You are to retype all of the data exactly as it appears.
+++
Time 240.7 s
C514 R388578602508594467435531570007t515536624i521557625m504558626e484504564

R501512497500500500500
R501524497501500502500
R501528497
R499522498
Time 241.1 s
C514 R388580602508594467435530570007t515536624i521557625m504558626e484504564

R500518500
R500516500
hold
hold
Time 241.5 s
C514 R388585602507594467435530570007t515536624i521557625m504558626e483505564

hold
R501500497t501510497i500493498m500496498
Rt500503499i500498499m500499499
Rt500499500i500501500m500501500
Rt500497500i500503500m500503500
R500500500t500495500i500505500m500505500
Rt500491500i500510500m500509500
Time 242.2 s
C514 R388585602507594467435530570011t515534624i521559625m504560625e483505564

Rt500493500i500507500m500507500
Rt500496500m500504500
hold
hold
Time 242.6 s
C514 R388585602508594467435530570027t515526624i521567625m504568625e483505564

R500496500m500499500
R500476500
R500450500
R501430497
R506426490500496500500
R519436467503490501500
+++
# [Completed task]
Time 240.7 s
C514 R388578602508594467435531570007t515536624i521557625m504558626e484504564

R501512497500500500500
R501524497501500502500
R501528497
R499522498
Time 241.1 s
C514 R388580602508594467435530570007t515536624i521557625m504558626e484504564

R500518500
R500516500
hold
hold
Time 241.5 s
C514 R388585602507594467435530570007t515536624i521557625m504558626e483505564

hold
R501500497t501510497i500493498m500496498
Rt500503499i500498499m500499499
Rt500499500i500501500m500501500
Rt500497500i500503500m500503500
R500500500t500495500i500505500m500505500
Rt500491500i500510500m500509500
Time 242.2 s
C514 R388585602507594467435530570011t515534624i521559625m504560625e483505564

Rt500493500i500507500m500507500
Rt500496500m500504500
hold
hold
Time 242.6 s
C514 R388585602508594467435530570027t515526624i521567625m504568625e483505564

R500496500m500499500
R500476500
R500450500
R501430497
R506426490500496500500
R519436467503490501500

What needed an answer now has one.